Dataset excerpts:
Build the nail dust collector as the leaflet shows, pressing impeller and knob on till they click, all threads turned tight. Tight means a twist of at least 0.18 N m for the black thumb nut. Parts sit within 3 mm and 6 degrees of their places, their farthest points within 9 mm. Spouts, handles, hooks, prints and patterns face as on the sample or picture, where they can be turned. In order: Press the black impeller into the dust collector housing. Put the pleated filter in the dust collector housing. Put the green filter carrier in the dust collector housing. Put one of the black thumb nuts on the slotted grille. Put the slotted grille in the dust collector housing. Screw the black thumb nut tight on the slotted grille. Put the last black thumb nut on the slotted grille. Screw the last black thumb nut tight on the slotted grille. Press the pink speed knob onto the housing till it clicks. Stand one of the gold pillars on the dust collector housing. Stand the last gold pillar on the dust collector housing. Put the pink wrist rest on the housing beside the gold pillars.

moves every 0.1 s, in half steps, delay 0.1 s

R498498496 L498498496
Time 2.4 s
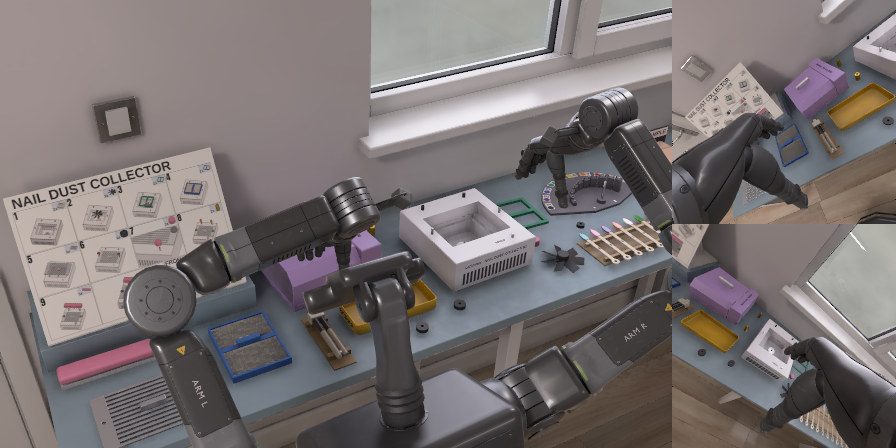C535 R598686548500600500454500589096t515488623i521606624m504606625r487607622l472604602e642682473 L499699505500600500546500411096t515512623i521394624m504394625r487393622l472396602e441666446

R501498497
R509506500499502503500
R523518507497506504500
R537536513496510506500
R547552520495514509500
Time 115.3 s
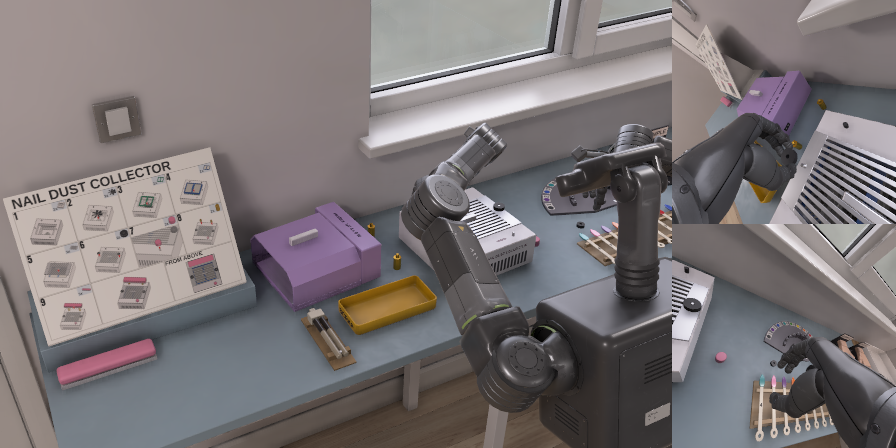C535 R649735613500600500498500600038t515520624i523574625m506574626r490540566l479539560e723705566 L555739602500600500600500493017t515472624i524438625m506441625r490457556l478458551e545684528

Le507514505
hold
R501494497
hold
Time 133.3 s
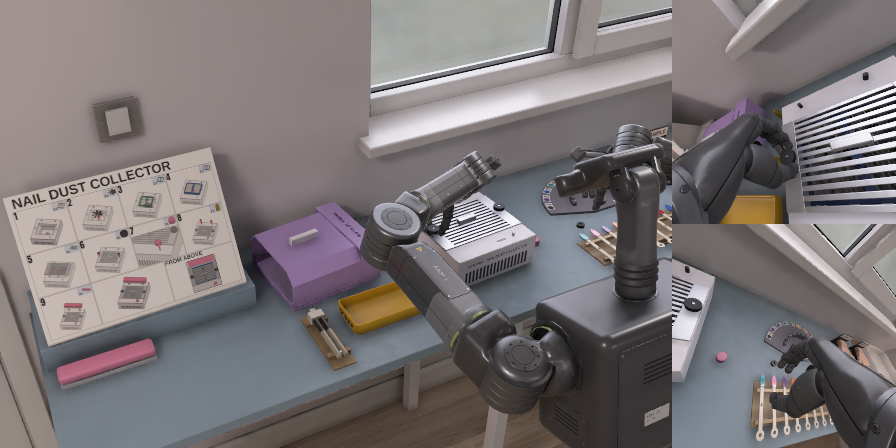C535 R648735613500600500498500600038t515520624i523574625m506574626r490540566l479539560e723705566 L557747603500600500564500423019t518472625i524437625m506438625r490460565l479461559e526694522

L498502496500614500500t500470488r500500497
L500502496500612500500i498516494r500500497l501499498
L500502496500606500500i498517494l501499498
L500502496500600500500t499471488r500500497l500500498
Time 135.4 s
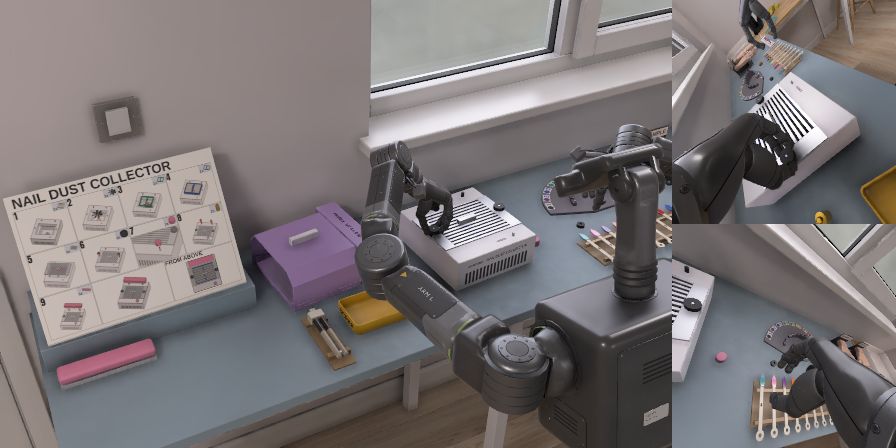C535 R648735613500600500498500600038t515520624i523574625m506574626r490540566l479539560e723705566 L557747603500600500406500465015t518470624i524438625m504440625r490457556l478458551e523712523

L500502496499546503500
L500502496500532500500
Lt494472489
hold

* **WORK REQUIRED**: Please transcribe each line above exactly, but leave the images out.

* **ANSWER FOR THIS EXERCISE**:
Build the nail dust collector as the leaflet shows, pressing impeller and knob on till they click, all threads turned tight. Tight means a twist of at least 0.18 N m for the black thumb nut. Parts sit within 3 mm and 6 degrees of their places, their farthest points within 9 mm. Spouts, handles, hooks, prints and patterns face as on the sample or picture, where they can be turned. In order: Press the black impeller into the dust collector housing. Put the pleated filter in the dust collector housing. Put the green filter carrier in the dust collector housing. Put one of the black thumb nuts on the slotted grille. Put the slotted grille in the dust collector housing. Screw the black thumb nut tight on the slotted grille. Put the last black thumb nut on the slotted grille. Screw the last black thumb nut tight on the slotted grille. Press the pink speed knob onto the housing till it clicks. Stand one of the gold pillars on the dust collector housing. Stand the last gold pillar on the dust collector housing. Put the pink wrist rest on the housing beside the gold pillars.

moves every 0.1 s, in half steps, delay 0.1 s

R498498496 L498498496
Time 2.4 s
C535 R598686548500600500454500589096t515488623i521606624m504606625r487607622l472604602e642682473 L499699505500600500546500411096t515512623i521394624m504394625r487393622l472396602e441666446

R501498497
R509506500499502503500
R523518507497506504500
R537536513496510506500
R547552520495514509500
Time 115.3 s
C535 R649735613500600500498500600038t515520624i523574625m506574626r490540566l479539560e723705566 L555739602500600500600500493017t515472624i524438625m506441625r490457556l478458551e545684528

Le507514505
hold
R501494497
hold
Time 133.3 s
C535 R648735613500600500498500600038t515520624i523574625m506574626r490540566l479539560e723705566 L557747603500600500564500423019t518472625i524437625m506438625r490460565l479461559e526694522

L498502496500614500500t500470488r500500497
L500502496500612500500i498516494r500500497l501499498
L500502496500606500500i498517494l501499498
L500502496500600500500t499471488r500500497l500500498
Time 135.4 s
C535 R648735613500600500498500600038t515520624i523574625m506574626r490540566l479539560e723705566 L557747603500600500406500465015t518470624i524438625m504440625r490457556l478458551e523712523

L500502496499546503500
L500502496500532500500
Lt494472489
hold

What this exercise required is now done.